A growing number of Americans are aware that our involvement in Afghanistan dates back to the 1980’s, when the Soviet Union occupied the country. The Soviet Union had been our primary adversary for decades and by financially supporting those who would fight their occupation of Afghanistan, we were also helping to bring about the downfall of the Soviet Union itself.
We funneled this aid through Pakistan to seven resistance groups, representing varying degrees of Islamic fundamentalism. These resistance groups were known collectively as the Mujahideen, today as the warlords or Northern Alliance. While they were effective in driving out the Soviets, they did not enjoy broad support among the Afghan people. Their rise to power in the post-Soviet era was a disaster for Afghanistan, where fully 70% of the population favored the return of the exiled king, Zahir Shah, to lead the country’s interim government.
The Mujahideen proved to be violent and misogynist leaders. Thousands of dissidents and intellectuals were disappeared and progress by women’s rights activists was set back decades. They were so brutal, in fact, that in 1996, when they were overthrown by the Taliban, an Islamic fundamentalist organization of Pashtuns* from both Afghanistan and Pakistan, the majority of people welcomed the change. Their optimism was short-lived, however, as the Taliban proved to be as violent and misogynist as their processors.
Al-Queda, the anti-American terrorist organization, which grew out of the resistance movement of the 1980’s, became more powerful in the late 1990’s. They were allowed to reside in Taliban-controlled Afghanistan during that time period, while planning the 9/11 attacks. The United States, in retaliation, attacked Afghanistan, deposing the Taliban, and the warlords or Northern Alliance (formerly the Mujahideen) returned to power. Despite much press to the contrary, this did not represent a return to democracy nor the liberation of women. And the cultivation of poppies, for the production of heroin, has become a booming industry, since 2001.

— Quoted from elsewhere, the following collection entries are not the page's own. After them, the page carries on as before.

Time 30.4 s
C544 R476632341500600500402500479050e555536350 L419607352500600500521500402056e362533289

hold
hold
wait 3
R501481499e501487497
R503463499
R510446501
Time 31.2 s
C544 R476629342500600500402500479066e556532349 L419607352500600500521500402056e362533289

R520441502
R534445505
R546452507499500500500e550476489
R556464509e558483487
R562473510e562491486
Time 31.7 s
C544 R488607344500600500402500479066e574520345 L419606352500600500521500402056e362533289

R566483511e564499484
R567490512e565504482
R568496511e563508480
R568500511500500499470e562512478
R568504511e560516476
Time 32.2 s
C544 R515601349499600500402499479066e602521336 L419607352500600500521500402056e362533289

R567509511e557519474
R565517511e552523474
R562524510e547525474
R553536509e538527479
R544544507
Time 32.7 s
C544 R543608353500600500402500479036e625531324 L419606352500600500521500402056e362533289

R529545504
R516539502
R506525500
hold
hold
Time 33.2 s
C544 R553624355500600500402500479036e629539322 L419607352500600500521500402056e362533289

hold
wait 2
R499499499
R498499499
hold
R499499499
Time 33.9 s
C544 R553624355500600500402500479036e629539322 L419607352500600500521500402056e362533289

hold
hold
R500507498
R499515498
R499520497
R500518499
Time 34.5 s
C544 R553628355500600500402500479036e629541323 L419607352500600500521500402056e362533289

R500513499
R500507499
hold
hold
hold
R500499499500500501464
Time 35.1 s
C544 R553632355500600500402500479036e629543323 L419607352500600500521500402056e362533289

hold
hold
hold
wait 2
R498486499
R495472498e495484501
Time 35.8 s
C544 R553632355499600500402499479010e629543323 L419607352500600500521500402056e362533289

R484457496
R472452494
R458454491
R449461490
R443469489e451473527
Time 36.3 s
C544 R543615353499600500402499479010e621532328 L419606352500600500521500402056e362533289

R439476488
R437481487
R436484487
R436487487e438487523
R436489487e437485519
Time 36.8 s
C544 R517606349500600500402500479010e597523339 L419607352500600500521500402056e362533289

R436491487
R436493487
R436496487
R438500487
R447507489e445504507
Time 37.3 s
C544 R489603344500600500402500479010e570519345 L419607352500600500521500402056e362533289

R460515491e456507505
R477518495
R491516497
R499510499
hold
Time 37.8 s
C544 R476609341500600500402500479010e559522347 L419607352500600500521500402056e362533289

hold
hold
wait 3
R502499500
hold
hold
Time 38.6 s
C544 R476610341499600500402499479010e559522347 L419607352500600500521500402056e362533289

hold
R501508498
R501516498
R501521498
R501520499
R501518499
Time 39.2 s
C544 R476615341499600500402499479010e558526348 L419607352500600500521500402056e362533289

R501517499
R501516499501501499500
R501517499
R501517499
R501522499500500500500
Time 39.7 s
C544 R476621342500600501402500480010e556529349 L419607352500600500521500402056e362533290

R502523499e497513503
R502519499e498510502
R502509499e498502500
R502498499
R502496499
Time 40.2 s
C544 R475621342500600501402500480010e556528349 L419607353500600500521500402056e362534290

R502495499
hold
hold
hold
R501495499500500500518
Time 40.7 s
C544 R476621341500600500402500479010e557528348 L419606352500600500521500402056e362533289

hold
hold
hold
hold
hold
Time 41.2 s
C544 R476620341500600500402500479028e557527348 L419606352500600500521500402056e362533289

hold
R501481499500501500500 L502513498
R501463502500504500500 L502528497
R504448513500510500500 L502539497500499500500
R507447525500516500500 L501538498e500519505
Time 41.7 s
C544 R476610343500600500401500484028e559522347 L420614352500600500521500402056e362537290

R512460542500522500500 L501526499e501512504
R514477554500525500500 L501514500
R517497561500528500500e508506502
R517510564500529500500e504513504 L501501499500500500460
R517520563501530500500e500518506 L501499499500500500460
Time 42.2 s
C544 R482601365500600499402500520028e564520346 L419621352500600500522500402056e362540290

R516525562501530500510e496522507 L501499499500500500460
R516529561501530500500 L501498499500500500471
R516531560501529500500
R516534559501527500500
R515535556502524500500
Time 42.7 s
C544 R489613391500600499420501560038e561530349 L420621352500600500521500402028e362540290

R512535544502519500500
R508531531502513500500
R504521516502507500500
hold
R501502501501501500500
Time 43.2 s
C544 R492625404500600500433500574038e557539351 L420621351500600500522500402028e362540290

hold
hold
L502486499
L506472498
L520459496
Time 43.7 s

In 2005, four years after the fall of the Taliban, the United Nations Development Program Office in Kabul ranked Afghanistan as 173rd in their index of 178 nations, with regard to such measures as health, literacy, employment, and lifespan. The president, Hamid Karzai, is one of the few prominent Pashtuns who favors U.S. interests and is widely regarded as an American puppet. He travels with American bodyguards and his government is full of warlords.
Why did we embark upon war in Afghanistan in 2001 and what do we gain by our continued presence? Although some have contended that we were motivated by oil, Kolhatkar and Ingalls believe that initially our purpose was something far simpler – a projection of power. Afghanistan was marginal to U.S. interests prior to 9/11. The Bush Administration had been focused on Iraq. However, Afghanistan presented the United States with a perfect opportunity to “wreak vengeance and rebuild its tarnished reputation,” given bin Laden’s connection with the Taliban, the Taliban’s atrocious human rights record, and the fact that the country was an easy military target, Now, however, it would appear that some U.S. planners are taking a broader view of the region, with the oil and gas pipeline being built across Afghanistan and the pipeline through Azerbaijan and Georgia to the Black Sea. It is helpful to U.S. business interests to have a friendly government in Kabul and military bases in resource rich Central Asia .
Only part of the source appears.